Aspecto radiográfico anteroposterior do tornozelo esquerdo mostrando fratura bimaleolar instável ( A ), inicialmente tratada com redução aberta seguida de fixação interna por meio de cerclagem ( B ). Durante o acompanhamento pós-operatório, ocorreu destruição osteoarticular típica da neuroartropatia de Charcot do tipo IIIa, segunda a classificação anatômica de Brodsky 4 e Trepman 22 ( C ). O aspecto clínico mostra acentuado desvio em valgo do tornozelo ( D ). Artrodese tibiotalocalcanear modelante foi indicada tanto para corrigir a deformidade quanto para estabilizar o retropé. As imagens radiográficas do tornozelo, realizadas com apoio, demonstram que tanto na incidência anteroposterior ( E ) quanto na lateral ( F ) a consolidação óssea da artrodese encontra-se em curso.
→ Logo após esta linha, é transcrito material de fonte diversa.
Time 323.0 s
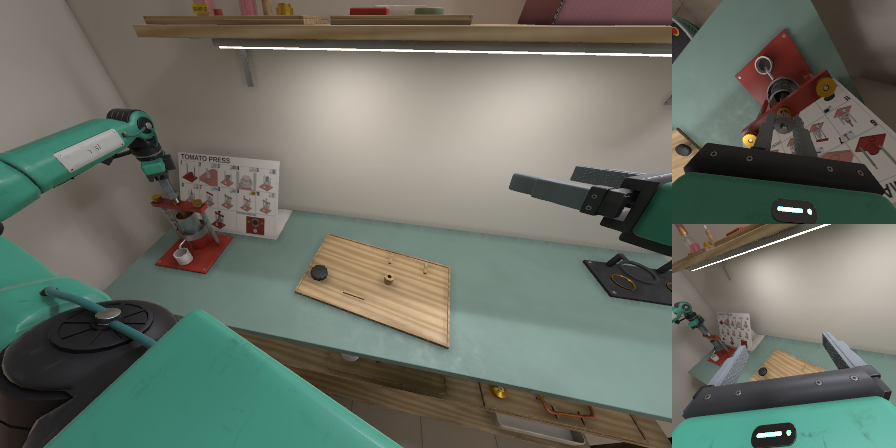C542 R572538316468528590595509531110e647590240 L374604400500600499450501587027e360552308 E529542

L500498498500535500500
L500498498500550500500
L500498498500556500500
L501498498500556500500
O adequado alinhamento e a estabilidade para o apoio puderam ser alcançados, como demonstra a imagem clínica (G).

Amputações

O custo do tratamento da cirurgia de reconstrução articular como opção para tentativa de salvamento de uma extremidade afetada pela NC é de 15 a 20% maior quando comparado ao custo do tratamento com amputação transtibial incluindo as despesas com reabilitação e prótese. 44 45 Entretanto a duração do tratamento voltado para reconstrução articular como tentativa de salvamento da extremidade pode variar, em média, de 12 a 18 meses. 46 Nos casos de NC cuja extremidade apresenta ulceração recorrente, além de considerável deformidade e instabilidade, é necessário discutir abertamente com o paciente os prós e contra de se considerar a amputação transtibial, uma vez que ela pode oferecer para um selecionado grupo de paciente uma oportunidade de recuperação mais rápida, além de melhorar a função e a qualidade de vida. 47 48

Considerações Finais

A NC)é uma doença sistêmica que provoca fraturas e luxações envolvendo o pé e o tornozelo em pacientes que já apresentam complicações tardias da DM, especificamente a NP. Sua principal consequência é aumentar significativamente o risco de ulceração e infeção profunda no pé, o que contribui com o elevado risco de amputação maior da extremidade. O objetivo do tratamento, tanto incruento quanto cirúrgico, é obter um pé plantígrado, estável e livre de úlceras. As indicações primárias do tratamento cirúrgico são: deformidades graves no pé, instabilidade articular grosseira no retropé, ulceração recorrente localizadas sob proeminências ósseas, ou infecção profunda. Procedimentos cirúrgicos voltados para tentar evitar a amputação e preservar uma extremidade funcional são conhecidos como “cirurgias de salvamento”. Normalmente envolvem ressecção das proeminências ósseas associadas ou não à artrodese modelante do pé e tornozelo. Entretanto, complicações do tratamento cirúrgico são frequentes e envolvem: 1) pseudartrose; 2) deiscência da ferida operatória; 3) infeção profunda. Mesmo com o tratamento cirúrgico persiste ainda o elevado risco de amputação da extremidade, especialmente na vigência das complicações pós-operatórias.